6.1.2 AudioStreamFromWave

Outline of the node

This node reads speech waveform data from a WAVE file. The waveform data is read into a Matrix<float>  type indexed, multichannel audio waveform data with rows as channels and columns as samples.

Necessary file

Audio files in RIFF WAVE format. There are no limits for the number of channels and sampling frequency. For quantization bit rates, 16-bit or 24-bit signed integers linear PCM format are assumed.

Usage

When to use

This node is used when wishing to use WAVE files as input to the HARK system

Typical connection

Figures 6.5 and 6.6 show an usage example of the AudioStreamFromWave node. Figure 6.5 shows an example of AudioStreamFromWave  converting Matrix<float>  type multichannel waveforms read from a file into frequency domain with the MultiFFT  node. To read a file with AudioStreamFromWave , designate a filename in Constant  node (Normal node FlowDesigner) and generate a file descriptor in the InputStream  node as shown in Figure 6.6. Further, connect the output of the InputStream  node to the iterator subnetwork(LOAD_WAVE in Figure 6.6), which contains networks of various nodes of HARK such as AudioStreamFromWave .

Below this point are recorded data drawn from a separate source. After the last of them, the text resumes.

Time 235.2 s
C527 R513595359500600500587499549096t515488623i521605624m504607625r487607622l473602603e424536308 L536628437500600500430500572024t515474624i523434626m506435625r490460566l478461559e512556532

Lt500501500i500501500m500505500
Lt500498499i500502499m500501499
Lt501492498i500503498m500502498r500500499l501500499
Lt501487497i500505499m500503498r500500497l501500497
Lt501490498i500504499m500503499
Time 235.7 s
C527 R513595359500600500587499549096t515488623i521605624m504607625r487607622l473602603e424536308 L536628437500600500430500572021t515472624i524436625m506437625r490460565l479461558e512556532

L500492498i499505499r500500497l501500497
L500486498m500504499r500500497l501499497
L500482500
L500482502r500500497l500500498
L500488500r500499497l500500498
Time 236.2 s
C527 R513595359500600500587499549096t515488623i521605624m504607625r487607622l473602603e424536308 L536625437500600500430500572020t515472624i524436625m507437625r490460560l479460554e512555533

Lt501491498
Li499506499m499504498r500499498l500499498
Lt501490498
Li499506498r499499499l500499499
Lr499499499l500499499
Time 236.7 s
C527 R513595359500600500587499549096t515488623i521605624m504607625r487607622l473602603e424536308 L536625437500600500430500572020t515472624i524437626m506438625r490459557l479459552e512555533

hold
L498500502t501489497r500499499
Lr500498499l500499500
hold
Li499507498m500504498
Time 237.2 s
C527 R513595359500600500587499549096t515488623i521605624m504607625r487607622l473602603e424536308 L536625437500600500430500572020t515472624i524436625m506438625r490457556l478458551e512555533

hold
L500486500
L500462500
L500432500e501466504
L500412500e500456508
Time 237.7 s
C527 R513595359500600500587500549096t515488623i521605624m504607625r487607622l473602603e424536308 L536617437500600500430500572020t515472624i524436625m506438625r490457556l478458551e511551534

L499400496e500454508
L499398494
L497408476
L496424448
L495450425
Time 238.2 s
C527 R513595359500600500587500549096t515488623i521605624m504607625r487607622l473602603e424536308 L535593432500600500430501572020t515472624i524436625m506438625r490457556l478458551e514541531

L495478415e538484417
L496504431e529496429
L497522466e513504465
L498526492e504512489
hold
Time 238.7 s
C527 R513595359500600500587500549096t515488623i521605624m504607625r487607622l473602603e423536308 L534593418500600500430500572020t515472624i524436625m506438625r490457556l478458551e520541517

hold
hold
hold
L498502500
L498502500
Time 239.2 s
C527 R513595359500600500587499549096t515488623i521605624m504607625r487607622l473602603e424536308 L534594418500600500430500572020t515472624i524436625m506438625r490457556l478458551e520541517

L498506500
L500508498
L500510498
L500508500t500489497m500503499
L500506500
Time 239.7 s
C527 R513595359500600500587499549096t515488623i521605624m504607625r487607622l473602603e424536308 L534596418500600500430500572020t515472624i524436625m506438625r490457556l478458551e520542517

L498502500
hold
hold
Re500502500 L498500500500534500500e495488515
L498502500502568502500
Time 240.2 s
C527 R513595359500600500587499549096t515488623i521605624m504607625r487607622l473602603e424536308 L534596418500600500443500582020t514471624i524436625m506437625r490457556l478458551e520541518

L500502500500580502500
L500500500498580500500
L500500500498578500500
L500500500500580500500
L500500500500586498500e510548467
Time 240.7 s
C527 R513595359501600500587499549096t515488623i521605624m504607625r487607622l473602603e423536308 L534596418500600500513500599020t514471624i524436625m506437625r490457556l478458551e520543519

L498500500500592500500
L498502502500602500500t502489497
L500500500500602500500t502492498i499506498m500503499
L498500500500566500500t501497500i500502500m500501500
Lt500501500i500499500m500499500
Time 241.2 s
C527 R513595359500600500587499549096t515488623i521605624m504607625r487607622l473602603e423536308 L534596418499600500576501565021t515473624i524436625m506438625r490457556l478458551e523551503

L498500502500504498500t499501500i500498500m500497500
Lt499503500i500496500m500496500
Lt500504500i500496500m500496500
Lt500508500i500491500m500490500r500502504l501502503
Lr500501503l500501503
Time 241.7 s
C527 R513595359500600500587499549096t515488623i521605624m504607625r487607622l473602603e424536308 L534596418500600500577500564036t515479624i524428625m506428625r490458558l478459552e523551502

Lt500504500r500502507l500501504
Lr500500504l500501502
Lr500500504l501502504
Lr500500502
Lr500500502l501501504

\includegraphics[width=.8\textwidth ]{fig/modules/AudioStreamFromWave1}
Figure 6.5: Connection example of AudioStreamFromWave  1

\includegraphics[width=.8\textwidth ]{fig/modules/AudioStreamFromWave2}
Figure 6.6: Connection example of AudioStreamFromWave  2

Input-output and property of node

Table 6.3: Parameter list of AudioStreamFromWave 

Parameter name

Type

Default value

Unit

Description

LENGTH

int 

512

[pt]

Frame length as a fundamental unit for processing.

ADVANCE

int 

160

[pt]

Frame shift length.

USE_WAIT

bool 

false

 

Designate if processing is performed in real time

Input

INPUT

Stream  type. Receive inputs from the InputStream  node in IO category of FlowDesigner standard node.

Output

AUDIO

Matrix<float>  type. Indexed, multichannel audio waveform data with rows as channels and columns as samples. The number of columns is equal to the parameter LENGTH.

NOT_EOF

bool  type. Indicate if the file can still be read. Used as an ending flag for loop processing of files. When reaching the end of file, its outputs false and outputs true in other cases.

Parameter

LENGTH

int  type. The default value is 512. Designates the frame length, which is a base unit of processing, in terms of number of samples. The higher the value, the higher the frequency resolution, but the lower the temporal resolution. It is known that length corresponding to $20 \sim 40$ [ms] is appropriate for the analysis of audio waveforms. The default value of 32 [ms] corresponds to the sampling frequency 16,000 [Hz].

ADVANCE

int  type. The default value is 160. Designates the frame shift length in samples. The default value of 10 [ms] corresponds to the sampling frequency 16,000 [Hz].

USE_WAIT

bool  type. The default value is false. Usually, acoustic processing of the HARK system proceeds faster than real time. This option can be used to add "wait time" to the processing. When wishing to process for input files in real time, set to true. However, it is not effective when the processing speed is lower than that of real time.

Details of the node

Applicable file format RIFF WAVE files can be read. The number of channels and quantization bit rate are read from headers of files. The format IDs that indicate sampling frequency and quantization method are ignored. The number of channels and sampling frequency correspond to arbitrary formats. When sampling frequency is required for processing, they should be set as parameters required by nodes (e.g. GHDSS , MelFilterBank ). The linear PCM by 16- or 24-bit signed integers are assumed for the quantization method and bit counts.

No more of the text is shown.